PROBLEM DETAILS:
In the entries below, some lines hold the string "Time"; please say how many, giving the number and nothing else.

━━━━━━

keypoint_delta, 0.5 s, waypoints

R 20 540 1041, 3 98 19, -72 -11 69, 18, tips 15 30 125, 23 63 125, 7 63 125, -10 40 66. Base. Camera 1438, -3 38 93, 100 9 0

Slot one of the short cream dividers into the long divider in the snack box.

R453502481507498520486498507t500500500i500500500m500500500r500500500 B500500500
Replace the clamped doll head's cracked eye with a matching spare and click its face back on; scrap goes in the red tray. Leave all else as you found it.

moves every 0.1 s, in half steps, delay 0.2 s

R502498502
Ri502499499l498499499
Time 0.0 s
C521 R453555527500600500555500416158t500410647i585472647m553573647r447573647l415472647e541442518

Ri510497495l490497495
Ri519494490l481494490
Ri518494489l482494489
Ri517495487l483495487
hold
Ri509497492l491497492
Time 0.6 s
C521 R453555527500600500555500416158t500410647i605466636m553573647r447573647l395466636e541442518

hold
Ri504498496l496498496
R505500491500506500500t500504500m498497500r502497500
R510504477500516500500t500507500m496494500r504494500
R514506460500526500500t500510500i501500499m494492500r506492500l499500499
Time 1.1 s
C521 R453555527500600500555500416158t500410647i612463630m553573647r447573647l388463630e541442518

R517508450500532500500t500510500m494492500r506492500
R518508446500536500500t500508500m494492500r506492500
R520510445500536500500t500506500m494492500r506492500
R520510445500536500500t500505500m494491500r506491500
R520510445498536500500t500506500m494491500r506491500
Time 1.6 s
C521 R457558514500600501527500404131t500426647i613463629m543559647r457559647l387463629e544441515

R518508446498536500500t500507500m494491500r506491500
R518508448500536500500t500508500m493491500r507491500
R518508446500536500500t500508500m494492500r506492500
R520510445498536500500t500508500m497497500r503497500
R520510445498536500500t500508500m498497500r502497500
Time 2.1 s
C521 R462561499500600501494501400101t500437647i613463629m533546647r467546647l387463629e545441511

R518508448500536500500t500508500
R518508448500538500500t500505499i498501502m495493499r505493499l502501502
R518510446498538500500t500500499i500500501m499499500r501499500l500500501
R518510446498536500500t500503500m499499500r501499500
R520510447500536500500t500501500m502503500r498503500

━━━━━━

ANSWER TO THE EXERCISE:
5